Untuk mendukung aktivitas tersebut dibutuhkan transportasi umum, terutama bagi masyarakat yang

tidak menggunakan transportasi pribadi.

Dalam rangka terciptanya keamanan, keselamatan dan kenyamanan di bidang transportasi di

Kota Malang, pemerintah menyediakan salah satu transportasi umum yaitu angkutan. Seperti yang

tertera dalam Peraturan Walikota Kota Malang Nomor 5 Tahun 2011 Tentang Penyelenggaraan

Angkutan Orang di Jalan dengan Kendaraan Bermotor Umum yang berbunyi Jaringan Transportasi

Jalan adalah serangkaian simpul dan/atau ruang kegiatan yang dihubungkan oleh ruang lalu

lintas sehingga membentuk satu kesatuan sistem jaringan untuk keperluan penyelenggaraan lalu-

lintas dan angkutan jalan. Angkutan adalah perpindahan orang dan/atau barang dari satu

tempat ke tempat lain dengan menggunakan Kendaraan di Ruang Lalu Lintas Jalan. Lalu Lintas

adalah gerak Kendaraan dan orang di Ruang Lalu Lintas Jalan. Kendaraan Umum adalah setiap

kendaraan bermotor yang disediakan untuk dipergunakan oleh umum dengan dipungut bayaran baik

langsung maupun tidak langsung.1[1]

1[1] Peraturan Daerah Kota Malang Nomor 5 Tahun 2011 Tentang Penyelenggaraan Angkutan Orang
di Jalan dengan Kendaraan Bermotor Umum
Salah satu kebijakan pemerintah Kota Malang dalam menentukan kendaraan umum adalah

mengenai tarif angkutan.
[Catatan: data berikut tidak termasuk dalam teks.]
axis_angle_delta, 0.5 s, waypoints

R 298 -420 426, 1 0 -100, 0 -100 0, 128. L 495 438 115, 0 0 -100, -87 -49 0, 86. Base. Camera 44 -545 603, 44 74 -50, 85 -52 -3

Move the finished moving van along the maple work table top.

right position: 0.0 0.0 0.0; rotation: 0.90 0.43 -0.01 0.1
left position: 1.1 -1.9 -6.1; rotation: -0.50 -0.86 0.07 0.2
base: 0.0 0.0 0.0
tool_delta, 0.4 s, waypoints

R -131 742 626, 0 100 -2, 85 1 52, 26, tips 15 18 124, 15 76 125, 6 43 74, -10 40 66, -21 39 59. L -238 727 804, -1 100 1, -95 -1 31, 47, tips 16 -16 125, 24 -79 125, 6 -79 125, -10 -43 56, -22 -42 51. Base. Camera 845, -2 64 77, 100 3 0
Untuk menindaklanjuti hasil rapat Forum Lalu-Lintas dan Angkutan Jalan

Kota Malang dan perwakilan pemilik angkutan kota tanggal 23 Januari 2015 dalam rangka membahas

penyesuaian tarip angkutan kota berdasarkan perubahan harga bahan bakar minyak, menyesuaikan

Peraturan Walikota Malang Nomor 24 Tahun 2013 tentang Tarip Angkutan Dalam Peraturan Walikota

Malang Nomor 6 Tahun 2015 Tentang Perubahan Atas Peraturan Walikota Malang Nomor 24 Tahun

2013 Tentang Tarip Angkutan.

Seperti yang terdapat dalam pasal 1 yang berbunyi bahwa beberapa ketentuan dalam

Peraturan Walikota Malang Nomor 24 Tahun 2013 tentang Tarif Angkutan, diubah sebagai berikut:

Tarip Angkutan Kota di Daerah untuk jenis kendaraan angkutan kota dan untuk semua jalur trayek

dengan ketentuan harga premium Rp. 6.000 (enam ribu rupiah) sampai dengan Rp. 8.000 (delapan

ribu rupiah) ditetapkan sebagai berikut; (a) antar Terminal dan atau jauh dekat bagi penumpang bukan

mahasiswa atau pelajar sebesar Rp. 3.500,00 (tiga ribu lima ratus rupiah); (b) antar Terminal dan atau

jauh dekat bagi penumpang pelajar berseragam atau mahasiswa sebesar Rp. 2.000,00 (dua ribu

rupiah).2[2]

Namun dalam praktik di lapangan, banyak sekali ditemui praktik-praktik tidak sesuai dengan

peraturan tersebut yang dilakukan oleh sebagian besar sopir. Banyak di antara mereka yang

menaikkan harga angkutan secara sepihak. Banyak masyarakat yang tidak mengetahui akan adanya

hal itu. Biasanya oknum ini beraksi ketika terdapat mahasiswa atau orang yang baru pertama kali

datang ke Malang. Banyak sopir angkutan yang sengaja memeras mereka. Selain menaikkan harga

angkot secara sepihak, mereka juga terkadang memaksa dengan harga sekian. Sebagian besar sopir

angkot mengatakan tidak ada uang , bahkan ada yang mengatakan harga 3500,- sangat murah dan

tidak sebanding dengan jarak yang ditempuh.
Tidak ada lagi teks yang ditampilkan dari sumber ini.